Herbal, Plant Derived and Other Compounds

A variety of compounds are commonly found in commercially available products for periocular rejuvenation. While many of these are recurrent ingredients, their clinical efficacy is not well studied. We will briefly discuss them for completion however a recommendation for these products is unclear. Components of green tea have been described as potent antioxidants with photoprotective effects. Epicatechin-3-gallate and epigallocatechin-3-gallate in particular have demonstrated UV protection, down-regulation of deleterious NF-κβ expression and enzymatic degradation of collagen [26]. α-bisabolol, a compound found in chamomile as well as soy have exhibited some anti-oxidant and anti-inflammatory activity. Licorice root extracts have been described to provide lightening properties in addition to some anti-oxidant activity. Further clinical studies are needed for all these compounds before they can be recommended [6]. Similarly, caffeine has exhibited some anti-inflammatory effects. Nevertheless, it has been found to decrease collagen synthesis in cultured fibroblasts making it a potentially unfavorable ingredient for rejuvenation therapies. Peptides of palmitic acid (Palmitoyl tetrapeptide-7, Palmitoyl oligopeptide, Palmitoyl tripeptide-5) have been implicated in some dermal cellular mechanisms that may improve repair functions of the skin. They are incorportated into some products but their role for periorbital rejuvenation is unclear [5].
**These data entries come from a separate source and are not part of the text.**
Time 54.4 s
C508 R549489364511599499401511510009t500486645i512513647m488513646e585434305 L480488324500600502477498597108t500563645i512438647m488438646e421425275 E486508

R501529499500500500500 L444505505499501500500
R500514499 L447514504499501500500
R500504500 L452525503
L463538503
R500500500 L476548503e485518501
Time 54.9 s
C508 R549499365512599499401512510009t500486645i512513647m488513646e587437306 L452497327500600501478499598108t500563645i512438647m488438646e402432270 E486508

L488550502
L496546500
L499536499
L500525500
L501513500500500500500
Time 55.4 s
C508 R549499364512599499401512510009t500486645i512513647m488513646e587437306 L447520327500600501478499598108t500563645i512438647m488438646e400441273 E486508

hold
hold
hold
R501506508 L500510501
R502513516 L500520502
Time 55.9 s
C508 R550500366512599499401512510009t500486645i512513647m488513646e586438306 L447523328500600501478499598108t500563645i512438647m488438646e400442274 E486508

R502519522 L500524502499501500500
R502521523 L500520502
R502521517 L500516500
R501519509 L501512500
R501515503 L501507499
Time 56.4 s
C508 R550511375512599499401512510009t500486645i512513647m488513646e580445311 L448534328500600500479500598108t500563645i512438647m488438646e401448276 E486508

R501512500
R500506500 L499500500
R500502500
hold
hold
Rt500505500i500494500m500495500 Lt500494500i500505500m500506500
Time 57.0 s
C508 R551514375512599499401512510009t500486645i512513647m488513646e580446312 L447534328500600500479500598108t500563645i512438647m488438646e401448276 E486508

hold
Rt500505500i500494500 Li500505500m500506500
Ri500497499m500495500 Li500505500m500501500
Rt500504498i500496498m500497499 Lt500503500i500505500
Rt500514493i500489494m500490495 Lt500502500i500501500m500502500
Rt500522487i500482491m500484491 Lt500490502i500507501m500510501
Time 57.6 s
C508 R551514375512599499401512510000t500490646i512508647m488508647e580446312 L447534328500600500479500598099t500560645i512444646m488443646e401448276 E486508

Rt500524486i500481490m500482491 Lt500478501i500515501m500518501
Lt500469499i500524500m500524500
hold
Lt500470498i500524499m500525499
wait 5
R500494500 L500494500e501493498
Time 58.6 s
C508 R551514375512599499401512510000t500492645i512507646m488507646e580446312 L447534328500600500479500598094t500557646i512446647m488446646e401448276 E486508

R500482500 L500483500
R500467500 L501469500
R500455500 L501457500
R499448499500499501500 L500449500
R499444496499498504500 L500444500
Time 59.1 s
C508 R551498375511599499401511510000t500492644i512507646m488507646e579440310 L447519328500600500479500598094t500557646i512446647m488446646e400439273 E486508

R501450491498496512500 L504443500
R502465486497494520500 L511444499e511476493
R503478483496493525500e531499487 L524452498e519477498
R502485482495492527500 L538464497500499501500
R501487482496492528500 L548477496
Role of Combination Treatments

While topical therapy may be an excellent cornerstone periorbital rejuvenation, a myriad of effective treatment options exist. When paired successfully, a baseline topical regime can prepare the skin for more invasive procedures, allowing optimal results [27]. While clinical studies are lacking, anecdotal findings have demonstrated that combining retinoids with certain non-ablative laser procedures results in earlier healing and re-epithelialization as well as superior and more lasting outcomes [28]. This consists of a pre-treatment phase with intensive treatment with topicals, and a post treatment phase with less abrasive products. Chemical peels are a common facial rejuvenation procedure. Adjunctive pre-treatments with AHAs and retinoids can begin thinning the stratum corneum prior to the procedure, allowing the peel to reach deeper in the skin. When combined with topical bleaching agents such as hydroquinone, the chemical peel may also allow deeper penetration of the topical agents, improving lightening capacity. Following procedures, topical humectants, such as HA and ceramides mentioned above, are commonly recommended to help with wound care.

Concluding Remarks

With the vast array of products and treatments available, physicians are able to provide their patients with many treatment options. While many of them have excellent clinical efficacy, it is important to know that not all products are suited for all patients, and not all products are created equal, and even the best of products may not be sufficient to achieve desired results. Clinical judgment and a holistic approach should to be guide physicians to always offer what is best to each individual patient.